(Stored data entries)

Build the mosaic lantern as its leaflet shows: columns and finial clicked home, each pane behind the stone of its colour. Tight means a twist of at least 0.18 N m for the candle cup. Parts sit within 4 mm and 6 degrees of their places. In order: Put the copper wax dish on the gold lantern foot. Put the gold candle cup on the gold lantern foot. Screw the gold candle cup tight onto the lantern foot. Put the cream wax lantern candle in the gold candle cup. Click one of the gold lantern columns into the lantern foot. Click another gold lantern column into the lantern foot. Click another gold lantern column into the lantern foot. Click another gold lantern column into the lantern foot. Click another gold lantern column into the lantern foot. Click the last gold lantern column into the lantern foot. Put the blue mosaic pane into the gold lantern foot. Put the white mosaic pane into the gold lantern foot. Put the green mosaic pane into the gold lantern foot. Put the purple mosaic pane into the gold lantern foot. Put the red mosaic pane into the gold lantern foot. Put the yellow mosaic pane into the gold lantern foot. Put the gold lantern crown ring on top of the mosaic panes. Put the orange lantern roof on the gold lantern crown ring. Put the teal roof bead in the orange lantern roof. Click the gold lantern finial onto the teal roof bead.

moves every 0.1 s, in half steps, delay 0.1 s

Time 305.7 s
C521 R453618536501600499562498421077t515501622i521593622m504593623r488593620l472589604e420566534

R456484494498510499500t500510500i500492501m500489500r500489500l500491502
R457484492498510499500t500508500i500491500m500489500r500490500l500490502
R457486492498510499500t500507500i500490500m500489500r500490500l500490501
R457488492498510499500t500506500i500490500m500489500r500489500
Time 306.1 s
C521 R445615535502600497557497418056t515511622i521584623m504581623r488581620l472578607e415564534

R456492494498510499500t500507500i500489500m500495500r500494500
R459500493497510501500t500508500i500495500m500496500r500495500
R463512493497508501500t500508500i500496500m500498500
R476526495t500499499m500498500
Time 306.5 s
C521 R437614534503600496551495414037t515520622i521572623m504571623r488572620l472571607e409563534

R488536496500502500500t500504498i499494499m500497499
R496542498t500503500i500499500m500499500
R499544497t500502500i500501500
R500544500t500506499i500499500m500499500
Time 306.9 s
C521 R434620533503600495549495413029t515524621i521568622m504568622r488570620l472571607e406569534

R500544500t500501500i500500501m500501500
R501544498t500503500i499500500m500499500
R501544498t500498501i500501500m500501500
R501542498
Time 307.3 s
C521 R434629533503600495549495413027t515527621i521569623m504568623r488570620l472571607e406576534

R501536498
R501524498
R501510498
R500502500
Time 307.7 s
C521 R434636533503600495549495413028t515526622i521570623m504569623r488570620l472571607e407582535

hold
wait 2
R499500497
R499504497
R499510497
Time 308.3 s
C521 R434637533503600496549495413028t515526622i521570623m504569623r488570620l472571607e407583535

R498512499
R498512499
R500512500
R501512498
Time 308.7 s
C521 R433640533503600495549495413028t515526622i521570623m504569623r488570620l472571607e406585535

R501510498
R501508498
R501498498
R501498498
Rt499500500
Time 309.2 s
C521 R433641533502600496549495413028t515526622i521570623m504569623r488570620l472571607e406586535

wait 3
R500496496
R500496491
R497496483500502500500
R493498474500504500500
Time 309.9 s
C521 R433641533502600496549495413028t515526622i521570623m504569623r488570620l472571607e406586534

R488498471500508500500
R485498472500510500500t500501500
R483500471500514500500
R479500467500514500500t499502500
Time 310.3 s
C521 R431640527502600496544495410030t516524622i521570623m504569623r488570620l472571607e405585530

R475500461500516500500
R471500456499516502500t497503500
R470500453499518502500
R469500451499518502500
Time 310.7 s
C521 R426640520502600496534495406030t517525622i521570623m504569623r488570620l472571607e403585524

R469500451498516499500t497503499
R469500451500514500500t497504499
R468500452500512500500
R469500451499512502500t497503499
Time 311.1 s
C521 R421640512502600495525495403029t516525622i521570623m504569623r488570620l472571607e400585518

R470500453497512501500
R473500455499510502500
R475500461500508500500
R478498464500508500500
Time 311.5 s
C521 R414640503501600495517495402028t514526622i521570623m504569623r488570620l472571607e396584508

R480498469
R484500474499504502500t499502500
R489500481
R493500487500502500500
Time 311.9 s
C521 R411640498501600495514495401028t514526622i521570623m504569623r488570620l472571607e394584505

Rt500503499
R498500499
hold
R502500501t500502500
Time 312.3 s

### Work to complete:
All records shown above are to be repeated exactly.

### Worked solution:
Build the mosaic lantern as its leaflet shows: columns and finial clicked home, each pane behind the stone of its colour. Tight means a twist of at least 0.18 N m for the candle cup. Parts sit within 4 mm and 6 degrees of their places. In order: Put the copper wax dish on the gold lantern foot. Put the gold candle cup on the gold lantern foot. Screw the gold candle cup tight onto the lantern foot. Put the cream wax lantern candle in the gold candle cup. Click one of the gold lantern columns into the lantern foot. Click another gold lantern column into the lantern foot. Click another gold lantern column into the lantern foot. Click another gold lantern column into the lantern foot. Click another gold lantern column into the lantern foot. Click the last gold lantern column into the lantern foot. Put the blue mosaic pane into the gold lantern foot. Put the white mosaic pane into the gold lantern foot. Put the green mosaic pane into the gold lantern foot. Put the purple mosaic pane into the gold lantern foot. Put the red mosaic pane into the gold lantern foot. Put the yellow mosaic pane into the gold lantern foot. Put the gold lantern crown ring on top of the mosaic panes. Put the orange lantern roof on the gold lantern crown ring. Put the teal roof bead in the orange lantern roof. Click the gold lantern finial onto the teal roof bead.

moves every 0.1 s, in half steps, delay 0.1 s

Time 305.7 s
C521 R453618536501600499562498421077t515501622i521593622m504593623r488593620l472589604e420566534

R456484494498510499500t500510500i500492501m500489500r500489500l500491502
R457484492498510499500t500508500i500491500m500489500r500490500l500490502
R457486492498510499500t500507500i500490500m500489500r500490500l500490501
R457488492498510499500t500506500i500490500m500489500r500489500
Time 306.1 s
C521 R445615535502600497557497418056t515511622i521584623m504581623r488581620l472578607e415564534

R456492494498510499500t500507500i500489500m500495500r500494500
R459500493497510501500t500508500i500495500m500496500r500495500
R463512493497508501500t500508500i500496500m500498500
R476526495t500499499m500498500
Time 306.5 s
C521 R437614534503600496551495414037t515520622i521572623m504571623r488572620l472571607e409563534

R488536496500502500500t500504498i499494499m500497499
R496542498t500503500i500499500m500499500
R499544497t500502500i500501500
R500544500t500506499i500499500m500499500
Time 306.9 s
C521 R434620533503600495549495413029t515524621i521568622m504568622r488570620l472571607e406569534

R500544500t500501500i500500501m500501500
R501544498t500503500i499500500m500499500
R501544498t500498501i500501500m500501500
R501542498
Time 307.3 s
C521 R434629533503600495549495413027t515527621i521569623m504568623r488570620l472571607e406576534

R501536498
R501524498
R501510498
R500502500
Time 307.7 s
C521 R434636533503600495549495413028t515526622i521570623m504569623r488570620l472571607e407582535

hold
wait 2
R499500497
R499504497
R499510497
Time 308.3 s
C521 R434637533503600496549495413028t515526622i521570623m504569623r488570620l472571607e407583535

R498512499
R498512499
R500512500
R501512498
Time 308.7 s
C521 R433640533503600495549495413028t515526622i521570623m504569623r488570620l472571607e406585535

R501510498
R501508498
R501498498
R501498498
Rt499500500
Time 309.2 s
C521 R433641533502600496549495413028t515526622i521570623m504569623r488570620l472571607e406586535

wait 3
R500496496
R500496491
R497496483500502500500
R493498474500504500500
Time 309.9 s
C521 R433641533502600496549495413028t515526622i521570623m504569623r488570620l472571607e406586534

R488498471500508500500
R485498472500510500500t500501500
R483500471500514500500
R479500467500514500500t499502500
Time 310.3 s
C521 R431640527502600496544495410030t516524622i521570623m504569623r488570620l472571607e405585530

R475500461500516500500
R471500456499516502500t497503500
R470500453499518502500
R469500451499518502500
Time 310.7 s
C521 R426640520502600496534495406030t517525622i521570623m504569623r488570620l472571607e403585524

R469500451498516499500t497503499
R469500451500514500500t497504499
R468500452500512500500
R469500451499512502500t497503499
Time 311.1 s
C521 R421640512502600495525495403029t516525622i521570623m504569623r488570620l472571607e400585518

R470500453497512501500
R473500455499510502500
R475500461500508500500
R478498464500508500500
Time 311.5 s
C521 R414640503501600495517495402028t514526622i521570623m504569623r488570620l472571607e396584508

R480498469
R484500474499504502500t499502500
R489500481
R493500487500502500500
Time 311.9 s
C521 R411640498501600495514495401028t514526622i521570623m504569623r488570620l472571607e394584505

Rt500503499
R498500499
hold
R502500501t500502500
Time 312.3 s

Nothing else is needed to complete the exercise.